The difficulty involved in recruiting healthy older adults into clinical trials, especially those involving pharmacologic agents, is an important issue in research. The Ginkgo Evaluation of Memory (GEM) Study, a double-blind, placebo-controlled randomized clinical trial evaluating Ginkgo biloba to prevent dementia, successfully recruited 3072 participants age 75 years and older at four U.S. sites from September 2000 through June 2002. Using targeted mailing lists, an estimated 243,400 study brochures were mailed out to potential participants. Subsequent attempts were made to reach 14,603 households by telephone, from which 12,186 (83.4%) successful contacts were made. Overall, telephone or in-person evaluations identified 2149 (17.6%) ineligible persons for cognitive (20.6%), medical (49.4%), or other (30.0%) reasons. A total of 6944 (57.0%) refused participation resulting in 3072 enrolled into the study, a recruitment rate of 25.2% based on telephone contacts made or 1.3% of all mailed brochures. Recruitment rates were stable over the 21-month enrollment period but were higher for the two urban centers than the two rural ones. Recruitment was dependent most on mailing lists available, density of older adults in the catchment areas, and Institutional Review Board restrictions. Men and persons under age 85 were more likely to enroll. Primary reason for refusals involved lack of interest (48.4%) or self-perceived poor health (16.2%). Over 9% were unwilling to give up current Ginkgo supplementation or would not accept assignment to placebo. An additional 7% did not want another medication and almost 4% had care-giving responsibilities which prevented involvement. Mass mailings were the most successful approach for recruitment at all four sites and the method through which the vast majority of interviewees had learned about the study. Information on the experience of the GEM Study recruitment may be helpful to other clinical trials attempting to randomize older adults into prevention trials.
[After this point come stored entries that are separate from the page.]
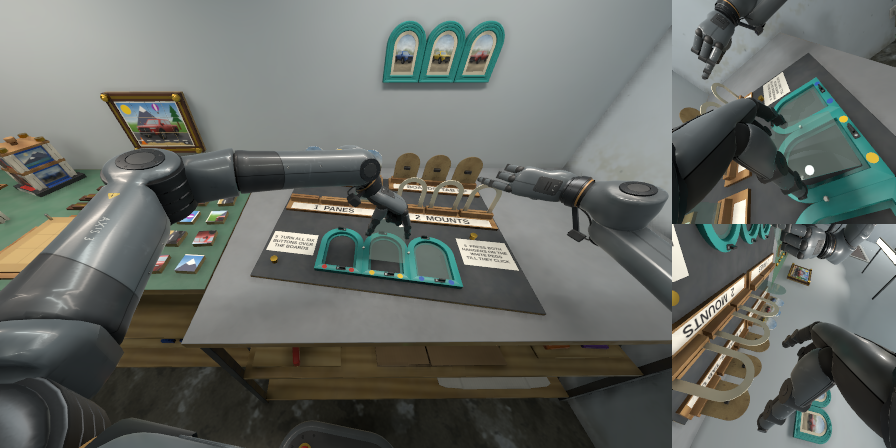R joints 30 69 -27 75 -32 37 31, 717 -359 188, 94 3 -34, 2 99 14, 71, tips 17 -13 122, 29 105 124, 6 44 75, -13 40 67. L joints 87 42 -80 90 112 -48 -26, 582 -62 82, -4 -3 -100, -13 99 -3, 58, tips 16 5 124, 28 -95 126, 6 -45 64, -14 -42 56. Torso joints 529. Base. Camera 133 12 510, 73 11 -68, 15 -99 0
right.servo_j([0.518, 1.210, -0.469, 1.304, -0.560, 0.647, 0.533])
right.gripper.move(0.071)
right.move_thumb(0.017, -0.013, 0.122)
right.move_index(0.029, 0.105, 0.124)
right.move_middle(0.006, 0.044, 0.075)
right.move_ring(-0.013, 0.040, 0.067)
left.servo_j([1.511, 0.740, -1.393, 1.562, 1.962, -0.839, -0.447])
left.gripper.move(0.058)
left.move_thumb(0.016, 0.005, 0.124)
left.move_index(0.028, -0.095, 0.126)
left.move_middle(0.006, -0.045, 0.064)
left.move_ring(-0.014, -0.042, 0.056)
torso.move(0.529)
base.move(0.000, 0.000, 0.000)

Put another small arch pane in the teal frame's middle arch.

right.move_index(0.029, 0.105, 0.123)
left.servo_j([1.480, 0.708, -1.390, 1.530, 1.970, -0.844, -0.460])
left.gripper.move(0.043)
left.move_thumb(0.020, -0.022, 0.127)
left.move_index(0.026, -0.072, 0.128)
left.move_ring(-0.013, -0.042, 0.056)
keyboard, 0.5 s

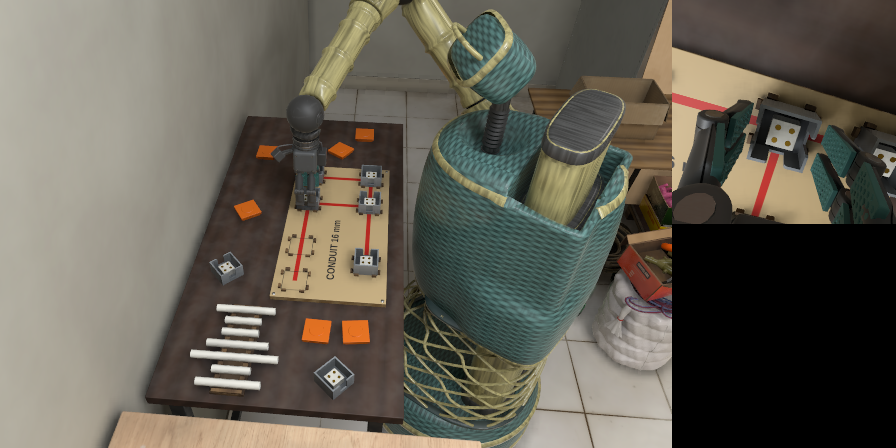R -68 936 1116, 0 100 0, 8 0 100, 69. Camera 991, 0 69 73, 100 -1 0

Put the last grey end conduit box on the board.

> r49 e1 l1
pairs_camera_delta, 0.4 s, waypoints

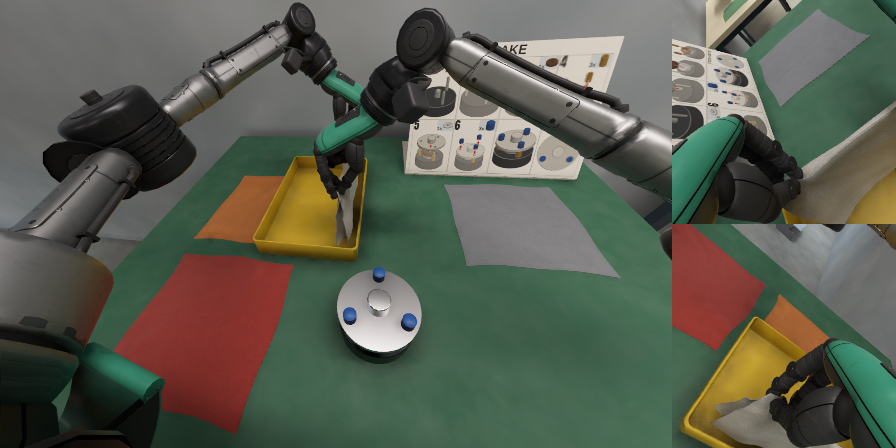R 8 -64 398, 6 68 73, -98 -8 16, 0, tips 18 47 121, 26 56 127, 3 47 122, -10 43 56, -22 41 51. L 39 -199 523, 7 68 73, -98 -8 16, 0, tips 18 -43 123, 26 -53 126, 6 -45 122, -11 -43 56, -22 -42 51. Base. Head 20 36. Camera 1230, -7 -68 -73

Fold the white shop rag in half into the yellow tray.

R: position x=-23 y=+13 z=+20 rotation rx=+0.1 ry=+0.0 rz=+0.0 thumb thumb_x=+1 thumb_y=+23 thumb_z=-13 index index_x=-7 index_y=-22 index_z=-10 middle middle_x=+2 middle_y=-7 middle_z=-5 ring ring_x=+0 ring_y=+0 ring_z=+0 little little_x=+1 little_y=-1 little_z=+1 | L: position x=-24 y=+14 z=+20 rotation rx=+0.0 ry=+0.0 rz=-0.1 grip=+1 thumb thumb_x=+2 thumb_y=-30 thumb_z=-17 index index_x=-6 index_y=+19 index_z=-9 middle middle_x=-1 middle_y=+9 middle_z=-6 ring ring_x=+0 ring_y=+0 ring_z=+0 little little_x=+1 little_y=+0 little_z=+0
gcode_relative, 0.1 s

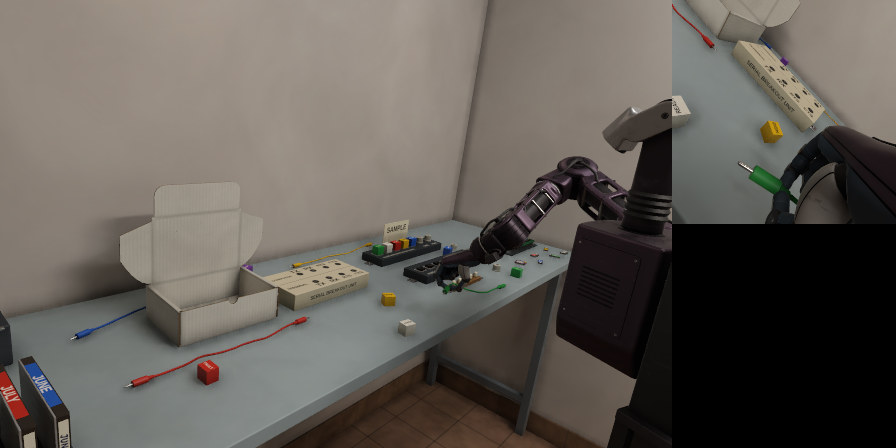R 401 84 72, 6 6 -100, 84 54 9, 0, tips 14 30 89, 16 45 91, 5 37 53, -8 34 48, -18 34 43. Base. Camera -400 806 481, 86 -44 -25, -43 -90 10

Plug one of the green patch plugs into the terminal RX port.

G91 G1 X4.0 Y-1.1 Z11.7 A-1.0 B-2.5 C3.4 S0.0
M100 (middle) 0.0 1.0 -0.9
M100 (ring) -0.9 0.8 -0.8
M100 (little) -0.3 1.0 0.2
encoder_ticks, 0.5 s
招募健康的老年人参与临床试验,尤其是那些涉及药物制剂的试验,其中存在的困难是研究中的一个重要问题。银杏记忆评估(GEM)研究是一项双盲、安慰剂对照的随机临床试验,旨在评估银杏叶预防痴呆症的效果。该研究于2000年9月至2002年6月期间在美国的四个地点成功招募了3072名75岁及以上的参与者。通过使用目标邮件列表,估计向潜在参与者寄出了243,400份研究宣传册。随后通过电话联系了14,603户家庭,其中成功联系到了12,186户(83.4%)。总体而言,通过电话或面对面评估确定了2149名(17.6%)因认知(20.6%)、医疗(49.4%)或其他(30.0%)原因不符合条件的人。共有6944名(57.0%)拒绝参与,最终有3072人被纳入研究,基于电话联系的招募率为25.2%,占所有寄出宣传册的1.3%。在21个月的招募期内,招募率保持稳定,但两个城市中心的招募率高于两个农村中心。招募主要取决于可用的邮件列表、集水区老年人的密度以及机构审查委员会的限制。男性和85岁以下的人更有可能被纳入。拒绝参与的主要原因包括缺乏兴趣(48.4%)或自我感觉健康状况不佳(16.2%)。超过9%的人不愿意放弃目前服用的银杏补充剂或不接受分配到安慰剂组。另外7%的人不想要另一种药物,近4%的人因有护理责任而无法参与。大规模邮寄是所有四个地点最成功的招募方式,也是绝大多数受访者了解该研究的途径。GEM研究招募经验的信息可能对其他试图将老年人随机纳入预防试验的临床试验有所帮助。